Au cœur de ses performances, le moteur à injection d’essence directe Bosch marque une rupture technologique majeure pour son époque. Cette innovation a permis à la voiture de tirer pleinement parti de son moteur six cylindres en ligne, en augmentant la puissance de manière significative tout en garantissant une meilleure réponse à l’accélération. Contrairement aux carburateurs classiques, ce système optimisait la distribution du carburant, aidant à transformer le véhicule en l’une des plus rapides de son temps. L’injection directe s’inspire en partie de brevets qui exploitaient la turbulence en fin de compression, une touche scientifique qui propulsait la voiture dans une nouvelle ère de la mécanique. Grâce à cette technologie, la voiture dépassait aisément les 225 km/h, un exploit remarquable pour les années 1950.

Avis et témoignages

Un avis éclairé : Paul Morand et la 300 SL

Paul Morand, écrivain et diplomate français, était un passionné d’automobiles rares et élégantes. Son regard, teinté d’expérience et de raffinement, s’est particulièrement posé sur la 300 SL. Dans son Journal Inutile, il relate avec vivacité son expérience à bord de cette voiture mythique. Une anecdote reste emblématique : alors qu’il roulait à 160 km/h entre Genève et Lausanne, il évita un cycliste d’un coup de volant précis. Pourtant, à son retour sur la trajectoire, la direction se mit à « flotter », comme si la voiture perdait ses repères. Malgré la peur d’une collision imminente, il garda son sang-froid et échappa au danger.
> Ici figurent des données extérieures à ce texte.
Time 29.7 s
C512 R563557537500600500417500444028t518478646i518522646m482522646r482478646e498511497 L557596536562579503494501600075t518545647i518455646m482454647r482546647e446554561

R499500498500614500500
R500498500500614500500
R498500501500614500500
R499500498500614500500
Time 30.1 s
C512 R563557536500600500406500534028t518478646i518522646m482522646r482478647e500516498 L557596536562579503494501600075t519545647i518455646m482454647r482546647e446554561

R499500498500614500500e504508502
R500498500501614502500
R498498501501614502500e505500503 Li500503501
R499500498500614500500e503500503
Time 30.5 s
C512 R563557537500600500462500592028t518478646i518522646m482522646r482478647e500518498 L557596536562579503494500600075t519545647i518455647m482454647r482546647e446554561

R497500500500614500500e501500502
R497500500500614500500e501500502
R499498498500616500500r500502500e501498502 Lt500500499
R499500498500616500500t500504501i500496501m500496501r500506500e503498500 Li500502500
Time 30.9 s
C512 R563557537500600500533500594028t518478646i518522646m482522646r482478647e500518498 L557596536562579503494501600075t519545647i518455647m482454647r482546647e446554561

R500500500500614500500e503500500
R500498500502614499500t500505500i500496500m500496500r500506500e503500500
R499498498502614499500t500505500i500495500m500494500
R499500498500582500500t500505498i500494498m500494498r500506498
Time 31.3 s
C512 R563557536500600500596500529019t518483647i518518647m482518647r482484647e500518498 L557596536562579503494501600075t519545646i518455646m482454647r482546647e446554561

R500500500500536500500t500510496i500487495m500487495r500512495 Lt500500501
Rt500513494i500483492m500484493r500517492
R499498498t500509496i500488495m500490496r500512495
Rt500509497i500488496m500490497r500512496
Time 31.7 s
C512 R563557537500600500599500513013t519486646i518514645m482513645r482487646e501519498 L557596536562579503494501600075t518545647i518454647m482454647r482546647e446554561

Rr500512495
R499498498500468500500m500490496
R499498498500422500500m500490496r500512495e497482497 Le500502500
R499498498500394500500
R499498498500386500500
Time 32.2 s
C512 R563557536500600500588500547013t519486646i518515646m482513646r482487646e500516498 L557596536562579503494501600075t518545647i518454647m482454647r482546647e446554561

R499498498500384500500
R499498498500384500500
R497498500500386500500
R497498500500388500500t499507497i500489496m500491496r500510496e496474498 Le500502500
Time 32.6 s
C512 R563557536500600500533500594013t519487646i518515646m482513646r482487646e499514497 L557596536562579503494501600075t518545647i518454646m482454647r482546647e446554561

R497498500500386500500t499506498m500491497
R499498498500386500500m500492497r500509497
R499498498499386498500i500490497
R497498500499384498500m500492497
Ce témoignage, plein d’authenticité, souligne à la fois la puissance et le charme indéniable de la voiture, mais aussi ses petits caprices mécaniques. Paul Morand ne cache pas son admiration : il considère la 300 SL comme une merveille, une exception dans le monde des anciennes. Selon lui, cette voiture dépasse de loin sa valeur matérielle, ayant une âme et une présence uniques sur la route. Ce genre de récit apporte une dimension humaine à cette icône, loin des chiffres et des spécifications techniques.

Un mythe sur roues

La Mercedes 300 SL ne cesse de fasciner, que ce soit pour son design audacieux ou ses performances légendaires. Paul Morand lui-même évoquait la frayeur éprouvée à son volant, une expérience presque humaine derrière le mythe. Elle incarne bien plus qu’un simple véhicule, c’est une œuvre d’art roulante, témoin d’une époque où la passion guidait chaque détail. Posséder ou simplement rêver de cette voiture, c’est toucher du doigt ce lien unique entre élégance, puissance et histoire.